Titolo della tesi: Performance-Based Design of Integrated Building Systems
As a result of global warming and climate change, natural disasters occur more frequently around the world. In Italy, earthquakes, floods, and volcanic eruptions are a continuous threat to social stability. In particular, the socio-economic impact of moderate-to-strong earthquakes and requirement for low embodied carbon buildings have further highlighted the urgent need to enhance community resilience and upgrade the national building stock. A new prototype of high-performance building, relying on advanced seismic and energy efficiency concepts, is needed to satisfy the societal expectations of engineered seismic performance and to build up a sustainable building portfolio.
Within this context, many research studies have been carried out to better investigate the seismic performance of buildings, mainly focusing on structural systems while often neglecting the high seismic vulnerability of non-structural components. Whereas, economic seismic losses associated with non-structural damage are usually larger when compared to the structural skeleton. Moreover, these components can compromise the functionality and operability of the building even for low-intensity seismic events. Therefore, the current performance-based seismic design should more explicitly focus on the development of an integrated design approach involving the performance of the overall building system, including skeleton, architectural elements (e.g. facades, internal partitions and ceilings), equipment and building contents. Nevertheless, advanced seismic design methodologies as well as more reliable analytical/numerical procedures should be more often considered to design/assess the overall building system.

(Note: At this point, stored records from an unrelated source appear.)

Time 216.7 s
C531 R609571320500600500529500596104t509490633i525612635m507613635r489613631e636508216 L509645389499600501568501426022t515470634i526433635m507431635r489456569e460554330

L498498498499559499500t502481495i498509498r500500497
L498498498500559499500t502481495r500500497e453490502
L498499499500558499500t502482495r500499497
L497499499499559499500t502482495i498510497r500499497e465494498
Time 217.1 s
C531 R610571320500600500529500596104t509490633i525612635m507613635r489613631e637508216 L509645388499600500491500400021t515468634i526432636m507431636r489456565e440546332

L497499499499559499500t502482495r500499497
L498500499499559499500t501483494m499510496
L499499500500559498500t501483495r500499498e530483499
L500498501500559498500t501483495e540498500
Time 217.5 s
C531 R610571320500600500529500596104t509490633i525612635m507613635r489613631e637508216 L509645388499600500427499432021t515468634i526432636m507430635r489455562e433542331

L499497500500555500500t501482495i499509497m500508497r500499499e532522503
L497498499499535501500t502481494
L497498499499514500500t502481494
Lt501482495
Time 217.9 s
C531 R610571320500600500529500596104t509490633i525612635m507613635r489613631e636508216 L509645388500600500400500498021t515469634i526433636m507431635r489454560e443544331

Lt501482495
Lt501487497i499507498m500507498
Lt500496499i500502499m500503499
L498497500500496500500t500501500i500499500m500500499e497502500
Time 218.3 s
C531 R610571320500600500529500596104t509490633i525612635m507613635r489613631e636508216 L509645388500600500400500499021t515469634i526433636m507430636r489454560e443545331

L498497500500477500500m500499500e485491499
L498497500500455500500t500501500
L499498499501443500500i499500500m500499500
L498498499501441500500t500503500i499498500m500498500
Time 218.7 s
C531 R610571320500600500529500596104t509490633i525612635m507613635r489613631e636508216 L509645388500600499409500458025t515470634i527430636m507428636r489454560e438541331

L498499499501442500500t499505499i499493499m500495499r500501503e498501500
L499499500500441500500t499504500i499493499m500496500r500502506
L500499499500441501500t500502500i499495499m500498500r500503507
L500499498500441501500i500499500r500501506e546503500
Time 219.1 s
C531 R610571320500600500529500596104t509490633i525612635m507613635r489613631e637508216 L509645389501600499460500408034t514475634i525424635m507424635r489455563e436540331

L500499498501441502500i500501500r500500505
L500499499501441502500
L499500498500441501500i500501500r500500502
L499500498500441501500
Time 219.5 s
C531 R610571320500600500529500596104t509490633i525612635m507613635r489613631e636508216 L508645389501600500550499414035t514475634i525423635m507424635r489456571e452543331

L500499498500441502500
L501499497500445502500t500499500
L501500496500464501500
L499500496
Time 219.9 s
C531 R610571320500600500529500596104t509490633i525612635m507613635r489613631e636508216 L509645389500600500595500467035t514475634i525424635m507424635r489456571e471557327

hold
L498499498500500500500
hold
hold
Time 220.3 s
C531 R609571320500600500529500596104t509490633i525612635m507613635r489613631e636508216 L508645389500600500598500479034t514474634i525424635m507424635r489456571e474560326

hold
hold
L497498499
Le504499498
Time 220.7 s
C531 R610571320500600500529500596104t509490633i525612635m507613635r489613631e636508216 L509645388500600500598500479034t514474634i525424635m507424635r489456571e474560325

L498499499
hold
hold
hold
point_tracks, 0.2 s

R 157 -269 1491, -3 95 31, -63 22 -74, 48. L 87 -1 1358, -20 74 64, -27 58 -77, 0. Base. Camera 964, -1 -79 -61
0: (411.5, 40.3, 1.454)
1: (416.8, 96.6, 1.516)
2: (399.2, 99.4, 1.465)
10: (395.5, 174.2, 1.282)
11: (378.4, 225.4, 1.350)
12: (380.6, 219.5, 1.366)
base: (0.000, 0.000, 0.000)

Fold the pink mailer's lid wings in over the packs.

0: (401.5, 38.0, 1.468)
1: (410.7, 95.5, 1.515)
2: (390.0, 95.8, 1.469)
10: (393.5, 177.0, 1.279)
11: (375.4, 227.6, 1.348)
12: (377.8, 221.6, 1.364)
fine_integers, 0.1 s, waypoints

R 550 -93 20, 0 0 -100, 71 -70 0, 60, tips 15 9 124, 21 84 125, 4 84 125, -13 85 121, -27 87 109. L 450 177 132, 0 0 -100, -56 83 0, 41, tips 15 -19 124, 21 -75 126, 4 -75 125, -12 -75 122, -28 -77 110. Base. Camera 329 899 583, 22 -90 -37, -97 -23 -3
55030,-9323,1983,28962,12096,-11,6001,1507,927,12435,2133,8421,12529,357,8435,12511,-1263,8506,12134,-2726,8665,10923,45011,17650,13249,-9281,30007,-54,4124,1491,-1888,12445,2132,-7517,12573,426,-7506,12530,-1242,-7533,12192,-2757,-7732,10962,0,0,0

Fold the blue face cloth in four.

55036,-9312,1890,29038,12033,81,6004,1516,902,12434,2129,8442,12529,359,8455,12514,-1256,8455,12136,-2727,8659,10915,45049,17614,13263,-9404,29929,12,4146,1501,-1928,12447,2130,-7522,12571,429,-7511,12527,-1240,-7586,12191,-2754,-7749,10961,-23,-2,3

In addition to advanced design methodologies, damage-mitigation technologies should be implemented to reduce the seismic risk of modern buildings. Following this goal, research efforts have been made in recent years to develop innovative low-damage technologies for both structural and non-structural components. The final aim is to design a cost-affordable integrated “earthquake proof” building system, thus setting a new high-performance building standard. Furthermore, the increasingly demand for low embodied carbon buildings is moving the interest on the environmental sustainability, representing a key aspect in new building design as per EU regulation. For this reason, a paradigm shift is required in terms of advanced technologies for the overall building to define energy efficient, safer and resilient systems.
Considering the previous background, this Thesis firstly aims to raise awareness on the seismic potential of high-performance integrated structural/non-structural building systems. Experimental shake-table seismic tests on a half-scale timber-concrete low-damage structure, including facades and partitions, have been carried out to prove the high efficiency of such solution. An overview of the full experimental campaign, comprising the design of the test specimen, construction phases, the instrumentation plan and preliminary experimental results, is provided. The development of a 3D lumped-plasticity numerical model describing the non-linear behavior of the test specimen is then presented and analytical vs. numerical vs. experimental comparisons are carried out to prove the reliability of the specimen design methodology as well as the capacity of capturing the high performance of the structure.
The Thesis also highlights the cost/performance benefits due to the implementation of such technologies, as well as advanced design methodologies, when compared to traditional design systems and code-compliant methods. Analytical/numerical, parametric and probabilistic, seismic analyses and loss assessments, based on the rigorous Performance-Based Earthquake Engineering (PBEE) methodology, have thus been developed. The weakness of the current code-based design approach, leading to uncontrollable and less reliable results, while the resilience of the integrated low-damage solution is proved. The study has been carried out through the implementation of a Python-based workflow able to automatize the seismic design, loss assessment (non-linear static and dynamic approach) and fragility analysis (Bayesian Cloud).
Finally, the Thesis presents a novel probabilistic-based assessment to evaluate the integrated seismic and energy losses as well as to derive fragility curves for the energy performance. These assessment procedures provide more reliable estimations of the building performance and might be adopted as supporting tool when making investments decisions for both new buildings and retrofit/refurbishment of existing structures.